Sending one document per HTTP request wastes network time. Use the Bulk API to send hundreds or thousands of documents per request.

Comparison:
  1,000 individual requests:  ~12 seconds
  1 bulk request (1,000 docs):  ~0.3 seconds

Rule of thumb: 5–15 MB per bulk request
              5,000–15,000 docs per request (test and adjust)

Tune 2: Refresh Interval

Elasticsearch makes new documents searchable every 1 second by default. This refresh step is expensive — it builds a new segment from recently indexed documents. If you do not need real-time visibility, increase the interval:

# During bulk load — disable refresh entirely
PUT /products/_settings
{
  "refresh_interval": "-1"
}

# After load — restore to default
PUT /products/_settings
{
  "refresh_interval": "1s"
}

# For near-real-time (5 seconds is fine for most dashboards)
PUT /logs/_settings
{
  "refresh_interval": "5s"
}

Disabling refresh during a bulk load can make indexing 2 to 5 times faster.

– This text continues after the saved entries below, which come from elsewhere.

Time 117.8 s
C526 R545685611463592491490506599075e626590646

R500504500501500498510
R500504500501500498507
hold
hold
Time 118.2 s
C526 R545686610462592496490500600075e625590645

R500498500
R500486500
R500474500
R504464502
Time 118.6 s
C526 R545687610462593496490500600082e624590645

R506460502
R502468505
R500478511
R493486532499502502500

Tune 3: Disable Replicas During Initial Load

Every document written to a primary shard is also sent to replica shards. During a one-time data load, disable replicas to halve the write I/O:

Before load:
PUT /products/_settings
{
  "number_of_replicas": 0
}

After load — re-enable replicas:
PUT /products/_settings
{
  "number_of_replicas": 1
}

Elasticsearch rebuilds replicas from the primary automatically. The cluster returns to green status within minutes.

Tune 4: Segment Merging

Elasticsearch stores documents in small files called segments. Over time, many small segments slow down searches. Elasticsearch merges segments automatically in the background, but you can trigger a merge manually after a large load:

POST /products/_forcemerge?max_num_segments=1

Merging into 1 segment gives the fastest possible search speed — all data is in one contiguous file. Run this only on indexes that receive no new writes (like historical log indexes).

Tune 5: Heap Size

Elasticsearch runs inside a Java Virtual Machine and uses heap memory for caching filters, sorting data, and running aggregations. Set heap size to half of available RAM, but no more than 30 GB:

Server has 64 GB RAM:
  Elasticsearch heap: 30 GB  (set -Xms30g -Xmx30g)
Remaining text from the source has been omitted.